I'll check back in a couple of months. No hurry. Not only do I NOT do
bleeding-edge stuff, I wait until the scabs are ready to be picked off.
> First question: Does 12.1 deal with fonts in a very different way from
> 11? The subdirectory containing the config file that lists the font
> paths seems to be either missing or elsewhere in 12.1. Can somebody
> point me to a useful document written after 1998? I'm tired of beating
> my head against the wall about such a trivial-yet-essential thing as the
> adobe and truetype fonts which are there, mentioned in xorg.conf, and
> yet remain stubbornly invisible.
OK, the serious problems are solved thanks to my live-in
consultant/spouse, who wrote a nice script for me.
I'm going to have to hunt down and implement the adobe fonts, but
substituting -monotype-arial-*-r-*-*-*-80-*-*-*-*-*-* for the helvetica
fonts in my .fvwm95rc (because that was the most completely configured
window manager back in 1995 and I'm [obviously] lazy, that's why!) and
juggling the font paths around in my xorg.conf did the trick -- in the
test case.
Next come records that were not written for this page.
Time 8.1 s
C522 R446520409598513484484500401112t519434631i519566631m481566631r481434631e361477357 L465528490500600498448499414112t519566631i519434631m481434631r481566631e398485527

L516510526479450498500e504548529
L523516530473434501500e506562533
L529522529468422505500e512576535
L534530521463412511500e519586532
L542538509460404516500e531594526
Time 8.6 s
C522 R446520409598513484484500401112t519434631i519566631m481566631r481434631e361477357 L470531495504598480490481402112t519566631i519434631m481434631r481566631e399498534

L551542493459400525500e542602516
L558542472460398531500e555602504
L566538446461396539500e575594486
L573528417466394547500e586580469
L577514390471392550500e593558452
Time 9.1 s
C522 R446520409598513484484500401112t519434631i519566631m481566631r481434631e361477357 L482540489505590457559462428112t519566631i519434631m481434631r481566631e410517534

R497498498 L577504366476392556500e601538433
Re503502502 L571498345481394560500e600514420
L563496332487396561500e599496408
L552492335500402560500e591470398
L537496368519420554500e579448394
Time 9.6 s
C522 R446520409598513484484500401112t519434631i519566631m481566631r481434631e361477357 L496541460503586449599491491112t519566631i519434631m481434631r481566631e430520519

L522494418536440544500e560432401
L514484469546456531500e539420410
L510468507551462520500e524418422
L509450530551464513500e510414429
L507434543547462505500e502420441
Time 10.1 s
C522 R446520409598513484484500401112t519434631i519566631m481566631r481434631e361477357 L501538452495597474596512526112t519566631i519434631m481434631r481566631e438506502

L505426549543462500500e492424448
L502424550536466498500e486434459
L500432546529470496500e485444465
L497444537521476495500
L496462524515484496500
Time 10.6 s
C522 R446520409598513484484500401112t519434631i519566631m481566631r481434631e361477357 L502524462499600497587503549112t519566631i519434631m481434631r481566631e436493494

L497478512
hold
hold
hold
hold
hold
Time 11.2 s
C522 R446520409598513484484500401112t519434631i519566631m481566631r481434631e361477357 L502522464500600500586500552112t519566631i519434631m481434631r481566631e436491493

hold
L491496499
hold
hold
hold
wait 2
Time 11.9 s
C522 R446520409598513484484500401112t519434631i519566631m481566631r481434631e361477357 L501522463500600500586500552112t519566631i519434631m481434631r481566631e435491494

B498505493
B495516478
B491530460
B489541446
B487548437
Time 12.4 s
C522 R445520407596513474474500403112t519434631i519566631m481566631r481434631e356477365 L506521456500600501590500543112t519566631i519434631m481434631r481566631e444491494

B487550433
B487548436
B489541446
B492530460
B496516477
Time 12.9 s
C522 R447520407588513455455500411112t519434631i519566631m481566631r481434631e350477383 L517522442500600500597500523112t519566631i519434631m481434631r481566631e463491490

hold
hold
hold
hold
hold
Now I just have to do it again...
---------------section of new xorg.conf--------------------
# /usr/share/fonts/misc added because xfontsel couldn't find the
# 8859 fonts for some inexplicable reason.
Section "Files"
RgbPath "/usr/X11R6/lib/X11/rgb"
ModulePath "/usr/X11R6/lib/modules"
FontPath "/usr/share/fonts/misc/"
FontPath "/usr/X11R6/lib/X11/fonts/misc/"
FontPath "/usr/X11R6/lib/X11/fonts/TTF/"
FontPath "/usr/X11R6/lib/X11/fonts/Type1/"
FontPath "/usr/X11R6/lib/X11/fonts/CID/"
FontPath "/usr/X11R6/lib/X11/fonts/75dpi/"
FontPath "/usr/X11R6/lib/X11/fonts/100dpi/"
FontPath "/usr/X11R6/lib/X11/fonts/OTF/"
FontPath "/usr/X11R6/lib/X11/fonts/Speedo/"
FontPath "/usr/X11R6/lib/X11/fonts/afms/"
FontPath "/usr/X11R6/lib/X11/fonts/afms/adobe/"
FontPath "/usr/X11R6/lib/X11/fonts/util/"
FontPath "/usr/ttfonts/"
-------------------
So far, so good.
--
Cheers,
Bev
------------------------------------------------------
"Don't bother looking for that key. There is no Esc."